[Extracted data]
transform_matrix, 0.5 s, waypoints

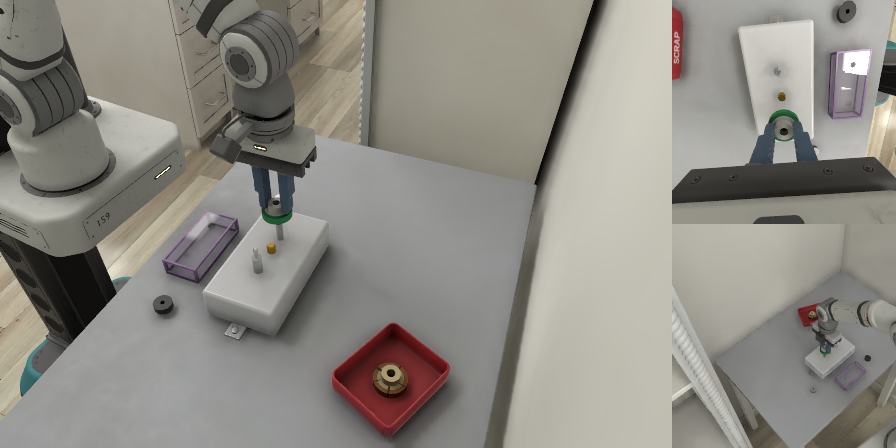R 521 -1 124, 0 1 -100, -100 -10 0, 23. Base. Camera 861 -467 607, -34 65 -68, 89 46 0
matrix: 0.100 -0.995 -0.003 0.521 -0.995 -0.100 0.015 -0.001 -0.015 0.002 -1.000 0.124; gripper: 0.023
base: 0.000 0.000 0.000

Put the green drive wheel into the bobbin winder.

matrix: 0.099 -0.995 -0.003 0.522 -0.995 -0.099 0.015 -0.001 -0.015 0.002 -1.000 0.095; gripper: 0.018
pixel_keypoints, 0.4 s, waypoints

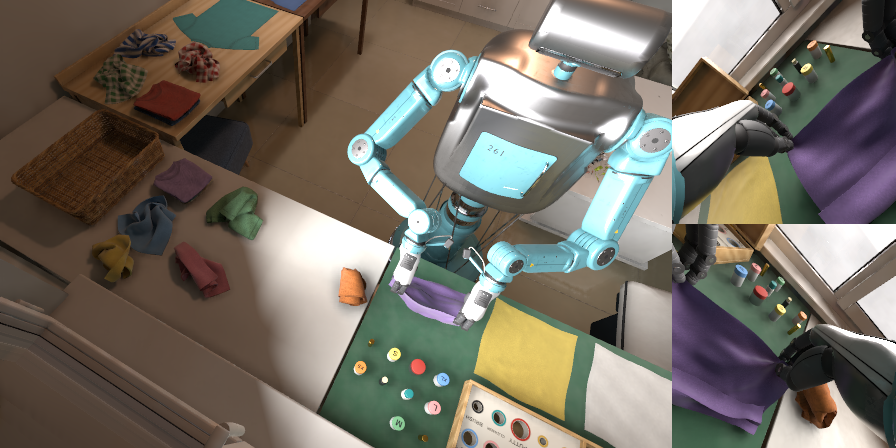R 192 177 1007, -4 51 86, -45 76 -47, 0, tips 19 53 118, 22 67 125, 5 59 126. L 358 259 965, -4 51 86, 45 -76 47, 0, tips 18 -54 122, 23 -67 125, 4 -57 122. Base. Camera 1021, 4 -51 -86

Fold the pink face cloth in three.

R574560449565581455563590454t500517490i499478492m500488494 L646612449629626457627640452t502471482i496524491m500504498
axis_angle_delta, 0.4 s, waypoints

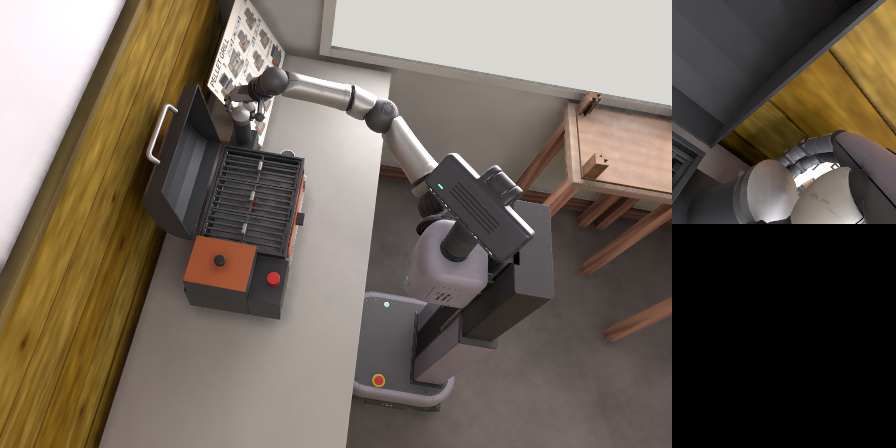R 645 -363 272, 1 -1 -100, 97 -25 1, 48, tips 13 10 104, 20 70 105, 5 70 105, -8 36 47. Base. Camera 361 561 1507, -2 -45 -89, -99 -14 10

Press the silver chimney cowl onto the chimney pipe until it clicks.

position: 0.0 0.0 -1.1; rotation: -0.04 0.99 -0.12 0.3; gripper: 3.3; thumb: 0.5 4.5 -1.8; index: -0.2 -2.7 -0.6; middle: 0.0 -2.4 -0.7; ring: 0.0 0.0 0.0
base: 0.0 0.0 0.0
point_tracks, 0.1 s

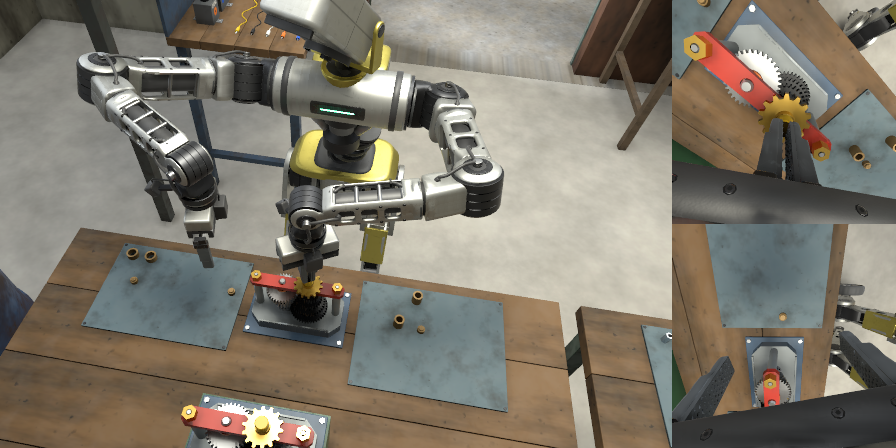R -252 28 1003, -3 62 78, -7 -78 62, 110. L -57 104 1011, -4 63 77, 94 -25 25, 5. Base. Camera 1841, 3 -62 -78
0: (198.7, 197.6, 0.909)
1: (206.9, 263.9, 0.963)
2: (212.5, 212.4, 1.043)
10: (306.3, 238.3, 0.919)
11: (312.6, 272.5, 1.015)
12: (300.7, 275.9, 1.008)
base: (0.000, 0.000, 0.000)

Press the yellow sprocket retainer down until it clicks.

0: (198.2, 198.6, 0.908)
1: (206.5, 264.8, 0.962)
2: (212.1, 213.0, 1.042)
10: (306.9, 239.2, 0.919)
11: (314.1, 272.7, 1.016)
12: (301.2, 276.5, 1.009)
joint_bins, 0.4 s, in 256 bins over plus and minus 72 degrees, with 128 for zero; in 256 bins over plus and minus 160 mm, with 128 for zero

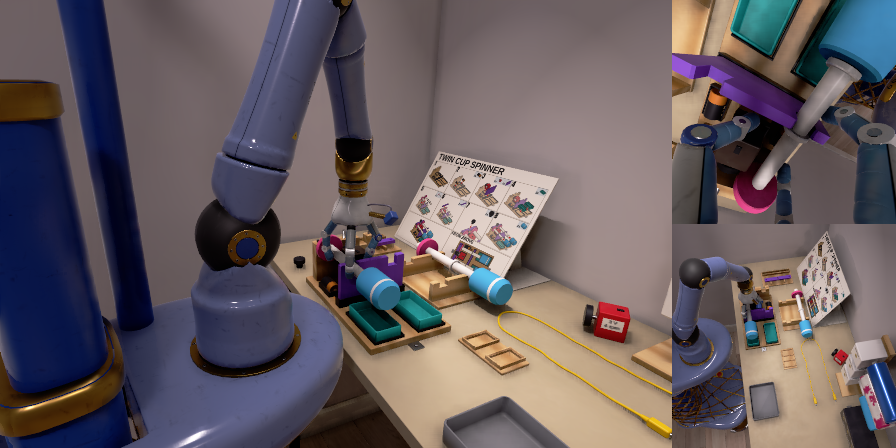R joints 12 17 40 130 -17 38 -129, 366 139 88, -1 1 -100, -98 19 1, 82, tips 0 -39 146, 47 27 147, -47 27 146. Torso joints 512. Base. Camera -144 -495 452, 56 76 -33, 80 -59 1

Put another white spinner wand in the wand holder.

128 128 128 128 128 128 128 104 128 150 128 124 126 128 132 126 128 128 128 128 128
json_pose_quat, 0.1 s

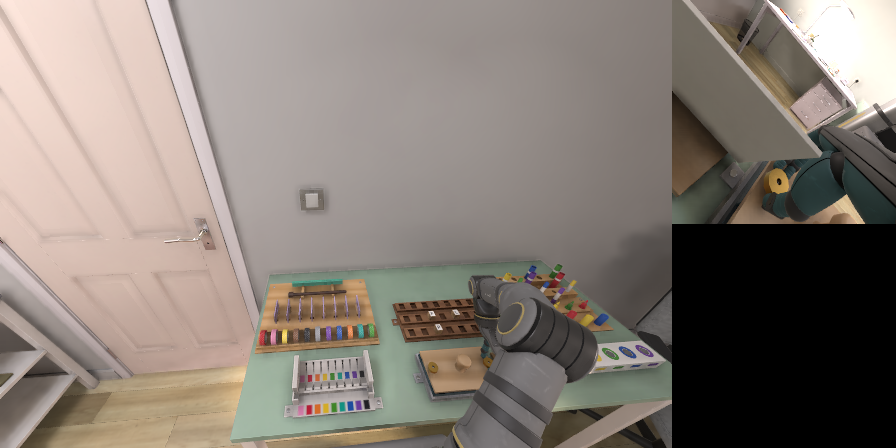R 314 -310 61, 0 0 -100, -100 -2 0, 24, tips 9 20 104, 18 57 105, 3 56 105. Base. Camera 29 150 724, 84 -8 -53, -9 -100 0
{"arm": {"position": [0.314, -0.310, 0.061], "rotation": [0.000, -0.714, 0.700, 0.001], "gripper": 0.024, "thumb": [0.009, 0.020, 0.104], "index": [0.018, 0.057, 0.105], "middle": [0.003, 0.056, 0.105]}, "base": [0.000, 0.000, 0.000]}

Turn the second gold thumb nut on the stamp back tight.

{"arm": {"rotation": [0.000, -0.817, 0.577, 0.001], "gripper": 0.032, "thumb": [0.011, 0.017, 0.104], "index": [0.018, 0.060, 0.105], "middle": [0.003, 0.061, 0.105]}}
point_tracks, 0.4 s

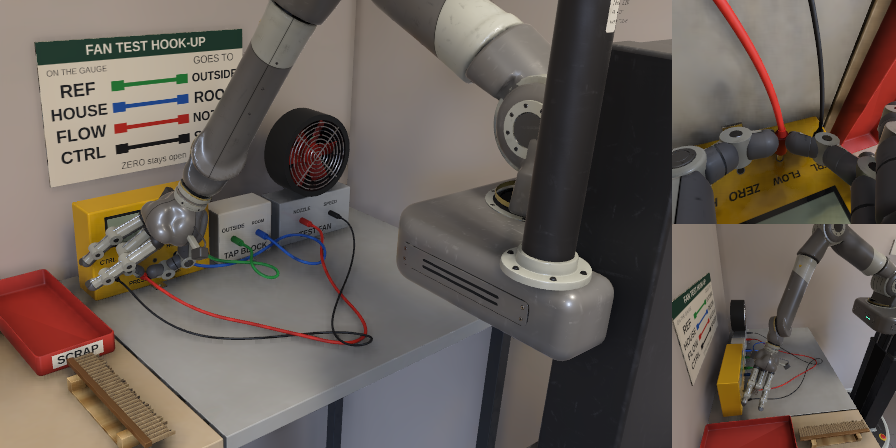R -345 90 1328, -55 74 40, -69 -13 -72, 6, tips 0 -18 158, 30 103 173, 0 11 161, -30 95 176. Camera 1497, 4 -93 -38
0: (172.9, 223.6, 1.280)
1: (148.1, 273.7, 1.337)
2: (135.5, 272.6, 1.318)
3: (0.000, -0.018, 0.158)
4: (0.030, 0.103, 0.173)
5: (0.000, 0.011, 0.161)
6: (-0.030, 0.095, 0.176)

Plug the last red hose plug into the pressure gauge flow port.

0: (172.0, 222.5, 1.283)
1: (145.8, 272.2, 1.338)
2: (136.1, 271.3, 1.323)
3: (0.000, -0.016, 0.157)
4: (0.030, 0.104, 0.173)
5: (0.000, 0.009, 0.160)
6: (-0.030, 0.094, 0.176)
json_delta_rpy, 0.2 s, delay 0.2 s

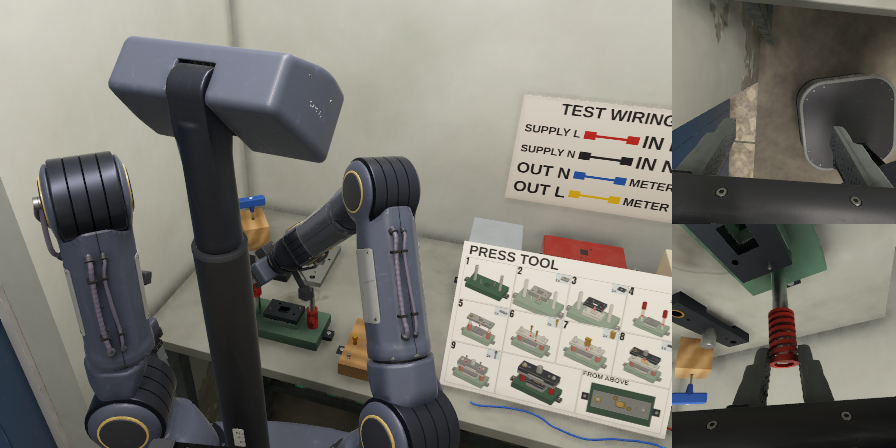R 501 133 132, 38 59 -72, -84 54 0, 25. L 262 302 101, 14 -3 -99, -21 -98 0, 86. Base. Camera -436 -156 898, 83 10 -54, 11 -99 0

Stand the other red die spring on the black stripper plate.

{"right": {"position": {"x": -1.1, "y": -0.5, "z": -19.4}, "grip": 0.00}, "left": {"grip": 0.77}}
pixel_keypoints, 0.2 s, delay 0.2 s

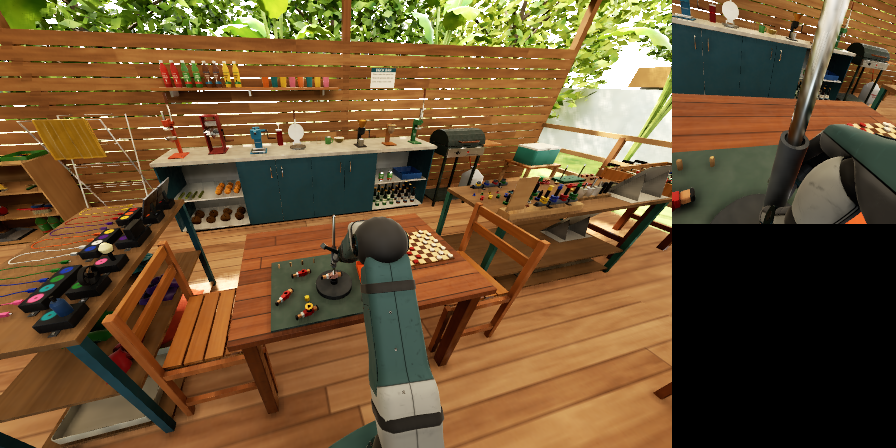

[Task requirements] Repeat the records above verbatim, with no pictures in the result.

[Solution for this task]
transform_matrix, 0.5 s, waypoints

R 521 -1 124, 0 1 -100, -100 -10 0, 23. Base. Camera 861 -467 607, -34 65 -68, 89 46 0
matrix: 0.100 -0.995 -0.003 0.521 -0.995 -0.100 0.015 -0.001 -0.015 0.002 -1.000 0.124; gripper: 0.023
base: 0.000 0.000 0.000

Put the green drive wheel into the bobbin winder.

matrix: 0.099 -0.995 -0.003 0.522 -0.995 -0.099 0.015 -0.001 -0.015 0.002 -1.000 0.095; gripper: 0.018
pixel_keypoints, 0.4 s, waypoints

R 192 177 1007, -4 51 86, -45 76 -47, 0, tips 19 53 118, 22 67 125, 5 59 126. L 358 259 965, -4 51 86, 45 -76 47, 0, tips 18 -54 122, 23 -67 125, 4 -57 122. Base. Camera 1021, 4 -51 -86

Fold the pink face cloth in three.

R574560449565581455563590454t500517490i499478492m500488494 L646612449629626457627640452t502471482i496524491m500504498
axis_angle_delta, 0.4 s, waypoints

R 645 -363 272, 1 -1 -100, 97 -25 1, 48, tips 13 10 104, 20 70 105, 5 70 105, -8 36 47. Base. Camera 361 561 1507, -2 -45 -89, -99 -14 10

Press the silver chimney cowl onto the chimney pipe until it clicks.

position: 0.0 0.0 -1.1; rotation: -0.04 0.99 -0.12 0.3; gripper: 3.3; thumb: 0.5 4.5 -1.8; index: -0.2 -2.7 -0.6; middle: 0.0 -2.4 -0.7; ring: 0.0 0.0 0.0
base: 0.0 0.0 0.0
point_tracks, 0.1 s

R -252 28 1003, -3 62 78, -7 -78 62, 110. L -57 104 1011, -4 63 77, 94 -25 25, 5. Base. Camera 1841, 3 -62 -78
0: (198.7, 197.6, 0.909)
1: (206.9, 263.9, 0.963)
2: (212.5, 212.4, 1.043)
10: (306.3, 238.3, 0.919)
11: (312.6, 272.5, 1.015)
12: (300.7, 275.9, 1.008)
base: (0.000, 0.000, 0.000)

Press the yellow sprocket retainer down until it clicks.

0: (198.2, 198.6, 0.908)
1: (206.5, 264.8, 0.962)
2: (212.1, 213.0, 1.042)
10: (306.9, 239.2, 0.919)
11: (314.1, 272.7, 1.016)
12: (301.2, 276.5, 1.009)
joint_bins, 0.4 s, in 256 bins over plus and minus 72 degrees, with 128 for zero; in 256 bins over plus and minus 160 mm, with 128 for zero

R joints 12 17 40 130 -17 38 -129, 366 139 88, -1 1 -100, -98 19 1, 82, tips 0 -39 146, 47 27 147, -47 27 146. Torso joints 512. Base. Camera -144 -495 452, 56 76 -33, 80 -59 1

Put another white spinner wand in the wand holder.

128 128 128 128 128 128 128 104 128 150 128 124 126 128 132 126 128 128 128 128 128
json_pose_quat, 0.1 s

R 314 -310 61, 0 0 -100, -100 -2 0, 24, tips 9 20 104, 18 57 105, 3 56 105. Base. Camera 29 150 724, 84 -8 -53, -9 -100 0
{"arm": {"position": [0.314, -0.310, 0.061], "rotation": [0.000, -0.714, 0.700, 0.001], "gripper": 0.024, "thumb": [0.009, 0.020, 0.104], "index": [0.018, 0.057, 0.105], "middle": [0.003, 0.056, 0.105]}, "base": [0.000, 0.000, 0.000]}

Turn the second gold thumb nut on the stamp back tight.

{"arm": {"rotation": [0.000, -0.817, 0.577, 0.001], "gripper": 0.032, "thumb": [0.011, 0.017, 0.104], "index": [0.018, 0.060, 0.105], "middle": [0.003, 0.061, 0.105]}}
point_tracks, 0.4 s

R -345 90 1328, -55 74 40, -69 -13 -72, 6, tips 0 -18 158, 30 103 173, 0 11 161, -30 95 176. Camera 1497, 4 -93 -38
0: (172.9, 223.6, 1.280)
1: (148.1, 273.7, 1.337)
2: (135.5, 272.6, 1.318)
3: (0.000, -0.018, 0.158)
4: (0.030, 0.103, 0.173)
5: (0.000, 0.011, 0.161)
6: (-0.030, 0.095, 0.176)

Plug the last red hose plug into the pressure gauge flow port.

0: (172.0, 222.5, 1.283)
1: (145.8, 272.2, 1.338)
2: (136.1, 271.3, 1.323)
3: (0.000, -0.016, 0.157)
4: (0.030, 0.104, 0.173)
5: (0.000, 0.009, 0.160)
6: (-0.030, 0.094, 0.176)
json_delta_rpy, 0.2 s, delay 0.2 s

R 501 133 132, 38 59 -72, -84 54 0, 25. L 262 302 101, 14 -3 -99, -21 -98 0, 86. Base. Camera -436 -156 898, 83 10 -54, 11 -99 0

Stand the other red die spring on the black stripper plate.

{"right": {"position": {"x": -1.1, "y": -0.5, "z": -19.4}, "grip": 0.00}, "left": {"grip": 0.77}}
pixel_keypoints, 0.2 s, delay 0.2 s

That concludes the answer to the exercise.